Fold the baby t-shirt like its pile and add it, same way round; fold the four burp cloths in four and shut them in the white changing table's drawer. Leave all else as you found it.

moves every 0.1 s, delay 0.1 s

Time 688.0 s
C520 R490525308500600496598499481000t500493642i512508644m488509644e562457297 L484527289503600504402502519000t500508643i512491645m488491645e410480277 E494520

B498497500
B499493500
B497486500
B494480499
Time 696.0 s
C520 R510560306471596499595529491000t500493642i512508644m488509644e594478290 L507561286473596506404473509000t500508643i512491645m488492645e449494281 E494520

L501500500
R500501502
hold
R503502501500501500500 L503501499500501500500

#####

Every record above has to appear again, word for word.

Fold the baby t-shirt like its pile and add it, same way round; fold the four burp cloths in four and shut them in the white changing table's drawer. Leave all else as you found it.

moves every 0.1 s, delay 0.1 s

Time 688.0 s
C520 R490525308500600496598499481000t500493642i512508644m488509644e562457297 L484527289503600504402502519000t500508643i512491645m488491645e410480277 E494520

B498497500
B499493500
B497486500
B494480499
Time 696.0 s
C520 R510560306471596499595529491000t500493642i512508644m488509644e594478290 L507561286473596506404473509000t500508643i512491645m488492645e449494281 E494520

L501500500
R500501502
hold
R503502501500501500500 L503501499500501500500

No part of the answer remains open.